Is the contribution of $y$ to $x$ and vice versa there, to ensure that $P$ maintains the correct distance to the origin, or is that a misguided simplification of mine? The yellow line cannot be $sin + cos$ (Pythagorean theorem) yet I may combine these two to get $x'$ and $y'$. Do you see where my gap in understanding lies? Is there a drawing that could clarify how these terms combine to give the correct value we observe? Algebraic proofs don't work with me I'm afraid, I need a geometric/visual explanation.

Last edited: Feb 24, 2016
2. Feb 24, 2016

### Staff: Mentor

MAYBE THIS VIDEO WILL HELP:

3. Feb 25, 2016

### Edgardo

4. Feb 28, 2016

### suremarc

The component $\left(\begin{smallmatrix}x\cos\theta\\y\cos\theta\end{smallmatrix}\right)$ represents the projection of $\left(\begin{smallmatrix}x'\\y'\end{smallmatrix}\right)$ onto the original vector $\left(\begin{smallmatrix}x\\y\end{smallmatrix}\right)$. The other component (the "rejection") should therefore have magnitude $|\sqrt{x^2+y^2}\sin\theta|$ and be orthogonal to the projection.

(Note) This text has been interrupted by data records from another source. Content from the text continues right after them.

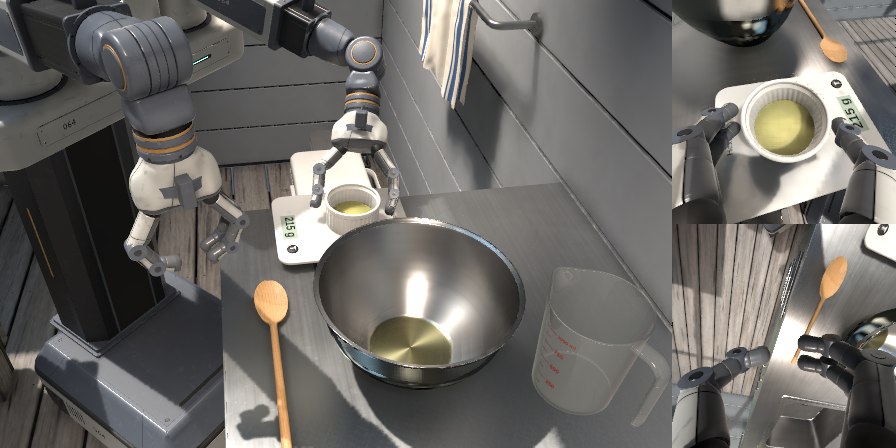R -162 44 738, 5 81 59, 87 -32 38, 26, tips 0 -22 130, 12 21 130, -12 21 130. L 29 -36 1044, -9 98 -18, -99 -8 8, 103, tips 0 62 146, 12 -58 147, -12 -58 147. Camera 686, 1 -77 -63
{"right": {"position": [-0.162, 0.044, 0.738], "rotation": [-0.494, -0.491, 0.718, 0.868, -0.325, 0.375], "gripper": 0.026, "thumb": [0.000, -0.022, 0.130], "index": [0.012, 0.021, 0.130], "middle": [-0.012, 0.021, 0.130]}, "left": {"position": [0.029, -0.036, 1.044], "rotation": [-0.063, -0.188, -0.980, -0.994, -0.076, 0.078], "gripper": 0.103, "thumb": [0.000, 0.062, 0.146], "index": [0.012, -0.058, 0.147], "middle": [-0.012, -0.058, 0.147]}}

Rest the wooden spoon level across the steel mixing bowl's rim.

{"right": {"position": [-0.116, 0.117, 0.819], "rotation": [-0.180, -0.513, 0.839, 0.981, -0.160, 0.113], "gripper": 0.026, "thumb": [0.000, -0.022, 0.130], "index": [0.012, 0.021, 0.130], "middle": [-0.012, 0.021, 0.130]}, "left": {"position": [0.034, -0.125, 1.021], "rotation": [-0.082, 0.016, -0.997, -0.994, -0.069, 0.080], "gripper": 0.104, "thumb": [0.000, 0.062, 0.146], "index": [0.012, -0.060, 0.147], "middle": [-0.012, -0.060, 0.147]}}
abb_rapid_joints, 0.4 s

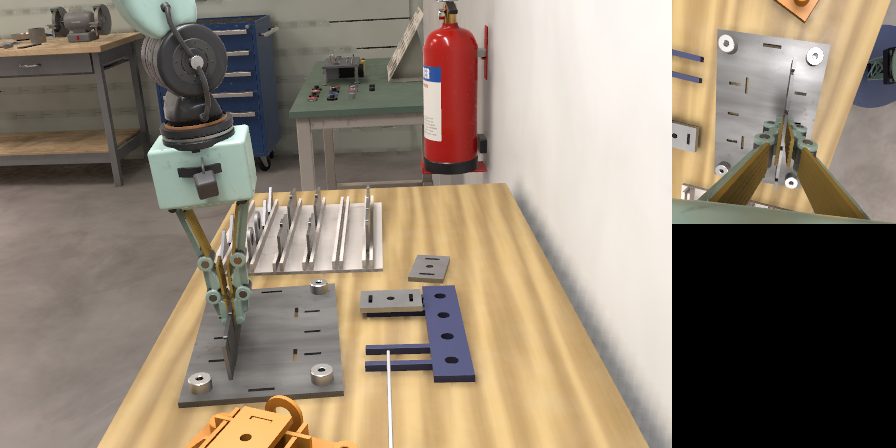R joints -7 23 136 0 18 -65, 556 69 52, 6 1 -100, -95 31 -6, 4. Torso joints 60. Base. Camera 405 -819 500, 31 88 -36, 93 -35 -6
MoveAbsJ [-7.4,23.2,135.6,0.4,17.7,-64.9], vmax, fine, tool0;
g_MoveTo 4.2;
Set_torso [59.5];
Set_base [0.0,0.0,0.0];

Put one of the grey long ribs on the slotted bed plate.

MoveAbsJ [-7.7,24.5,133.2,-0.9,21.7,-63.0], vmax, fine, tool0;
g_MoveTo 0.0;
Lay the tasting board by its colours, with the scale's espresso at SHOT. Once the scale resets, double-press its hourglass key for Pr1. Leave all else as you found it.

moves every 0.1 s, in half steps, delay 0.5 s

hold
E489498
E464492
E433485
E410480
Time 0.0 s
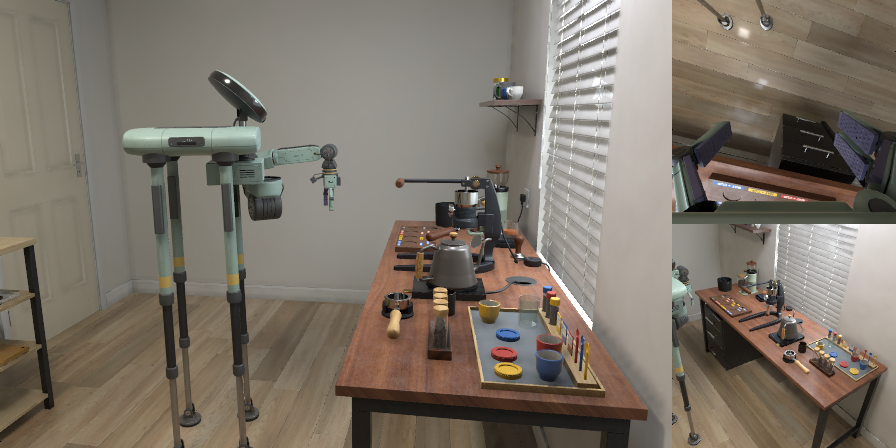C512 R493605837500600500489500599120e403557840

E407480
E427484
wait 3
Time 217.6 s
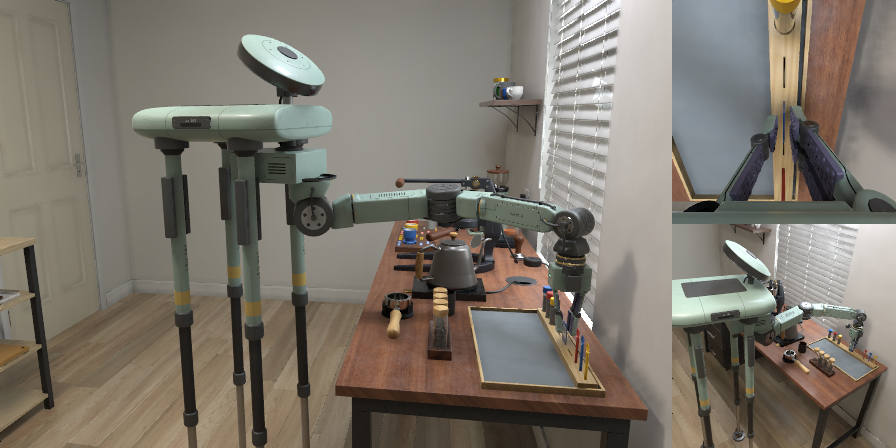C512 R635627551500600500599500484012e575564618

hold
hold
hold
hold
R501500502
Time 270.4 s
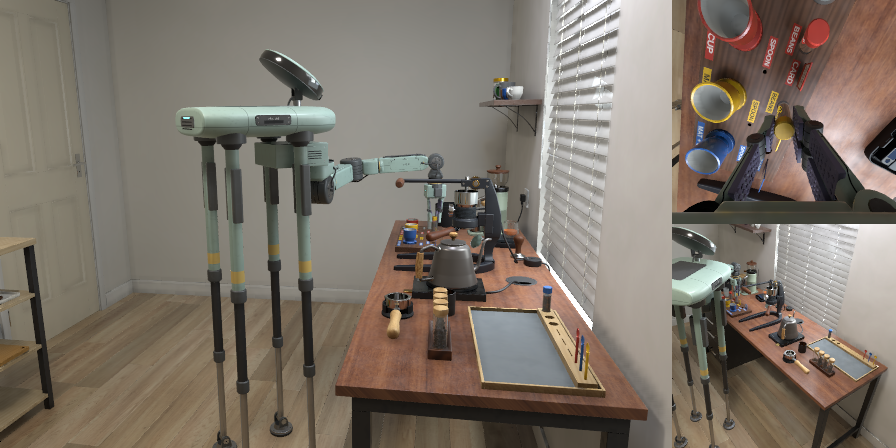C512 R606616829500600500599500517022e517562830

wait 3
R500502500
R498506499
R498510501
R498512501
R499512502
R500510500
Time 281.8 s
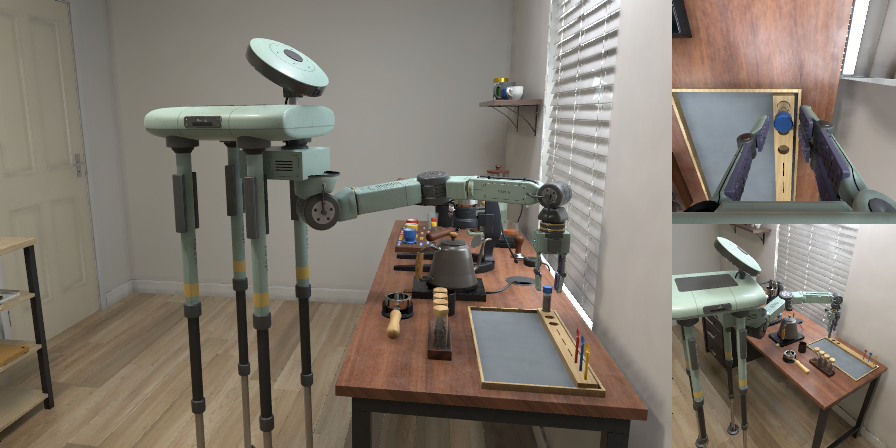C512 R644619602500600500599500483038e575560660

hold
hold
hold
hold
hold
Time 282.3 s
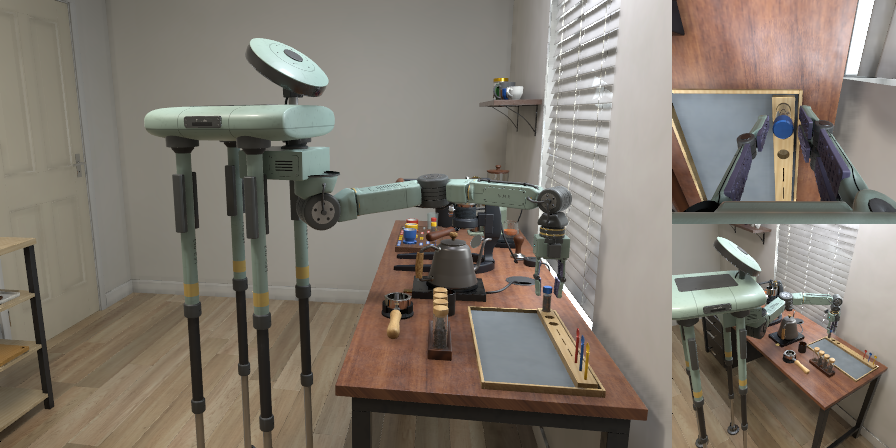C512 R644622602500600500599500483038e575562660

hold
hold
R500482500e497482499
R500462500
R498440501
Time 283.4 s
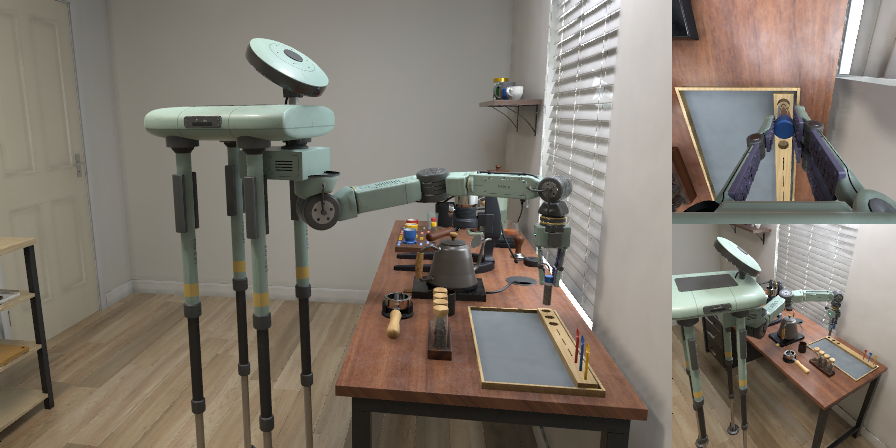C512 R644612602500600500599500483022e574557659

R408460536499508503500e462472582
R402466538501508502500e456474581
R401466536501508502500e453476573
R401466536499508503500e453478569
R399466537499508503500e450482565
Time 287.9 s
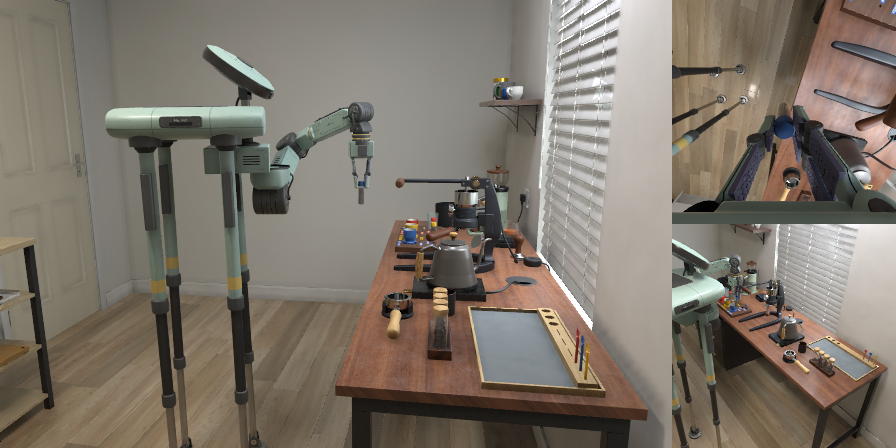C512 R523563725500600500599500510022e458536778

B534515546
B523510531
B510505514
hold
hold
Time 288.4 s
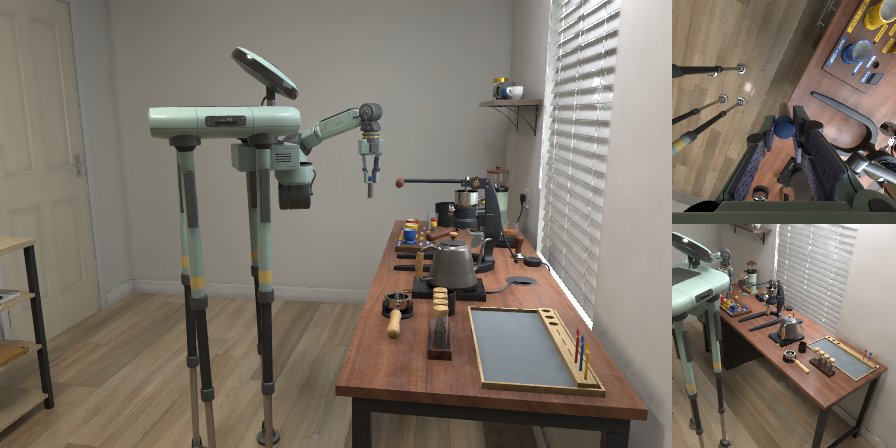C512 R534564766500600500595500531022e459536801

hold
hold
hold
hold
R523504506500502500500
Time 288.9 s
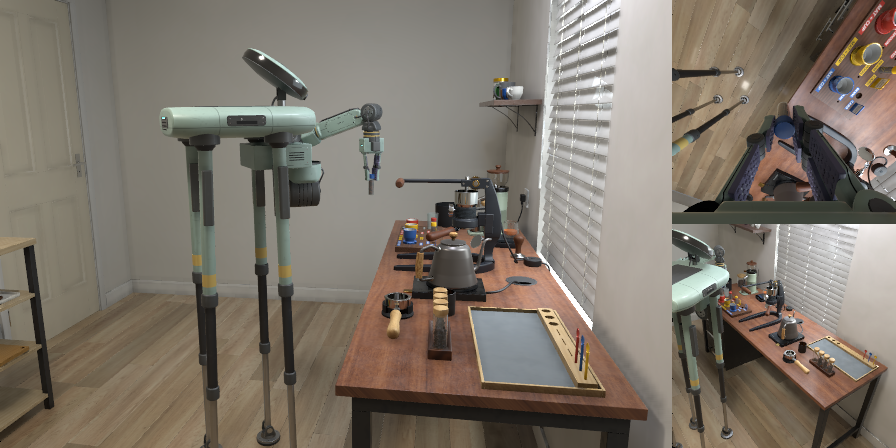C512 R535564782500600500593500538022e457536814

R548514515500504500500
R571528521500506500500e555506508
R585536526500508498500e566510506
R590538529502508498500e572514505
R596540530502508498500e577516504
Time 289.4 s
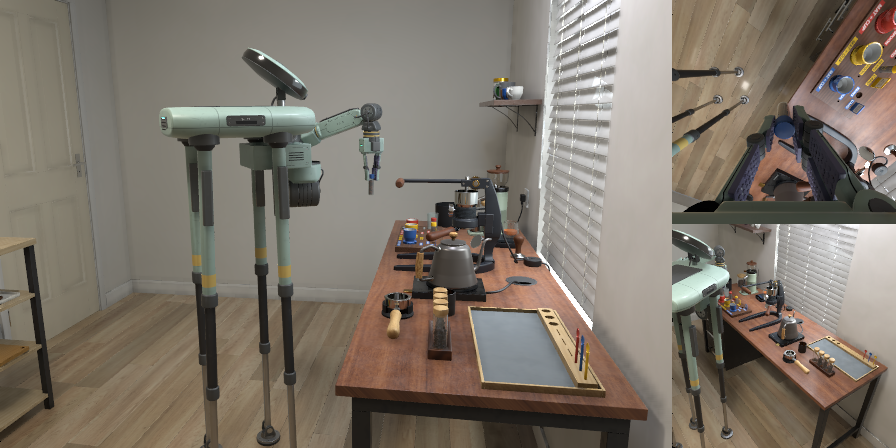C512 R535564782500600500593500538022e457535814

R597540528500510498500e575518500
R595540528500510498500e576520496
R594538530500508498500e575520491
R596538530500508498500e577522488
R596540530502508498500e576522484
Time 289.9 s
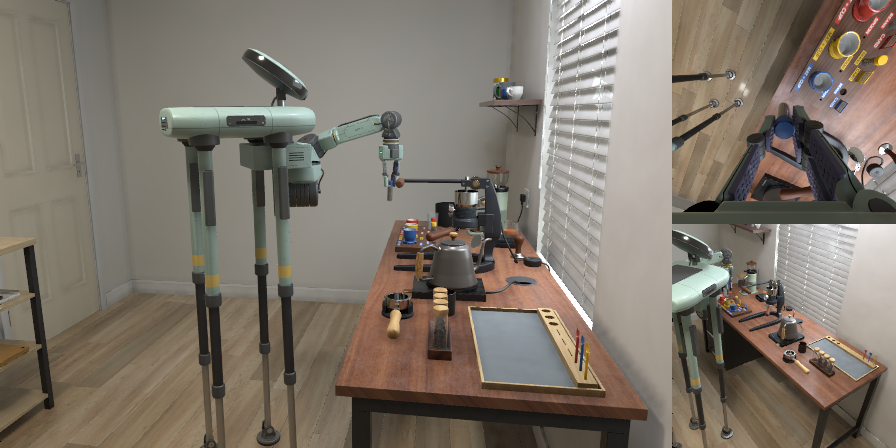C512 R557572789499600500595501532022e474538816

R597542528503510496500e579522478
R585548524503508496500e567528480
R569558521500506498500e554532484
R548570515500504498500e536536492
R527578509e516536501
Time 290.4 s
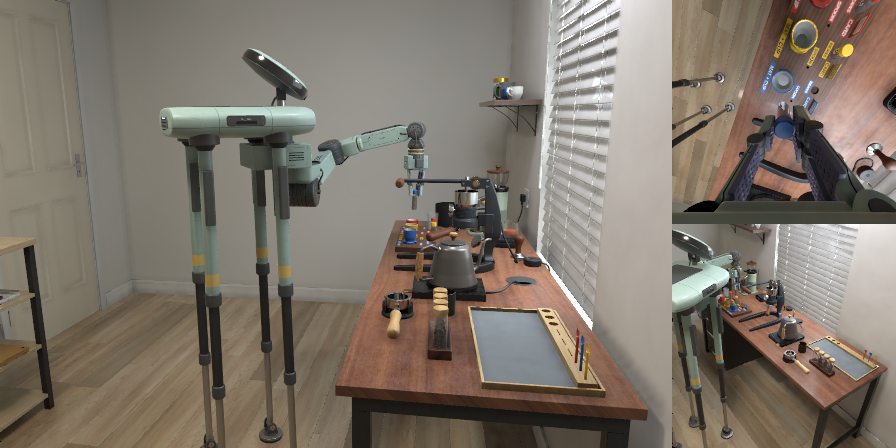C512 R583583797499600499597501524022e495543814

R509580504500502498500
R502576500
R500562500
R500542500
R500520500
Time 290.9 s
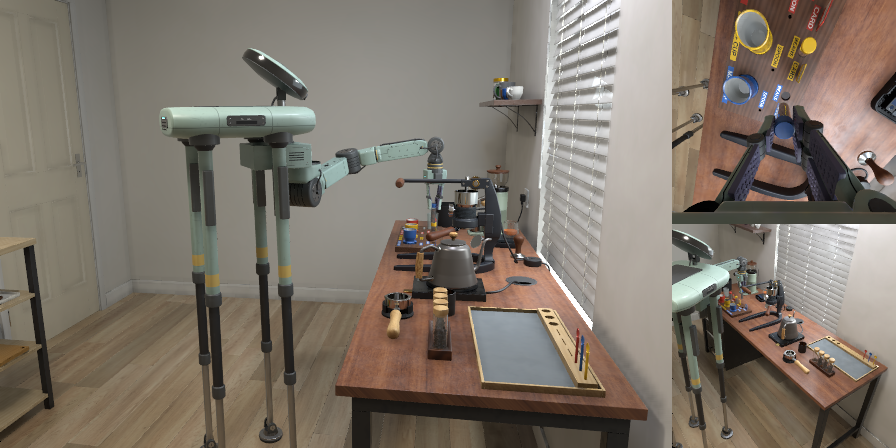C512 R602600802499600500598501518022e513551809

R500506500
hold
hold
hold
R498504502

There are two unique solutions for such a vector.

Finally, when $\theta$ is nonzero but less than a straight angle, an increase in $y'$ corresponds to a decrease in $x'$; i.e., the x-component of the rejection should be negative. (This condition is equivalent to a choice of orientation on $\mathbb{R}^2$.) This tells us which solution is the desired one.

As for your drawing, I don't quite understand what you mean. Could you elaborate?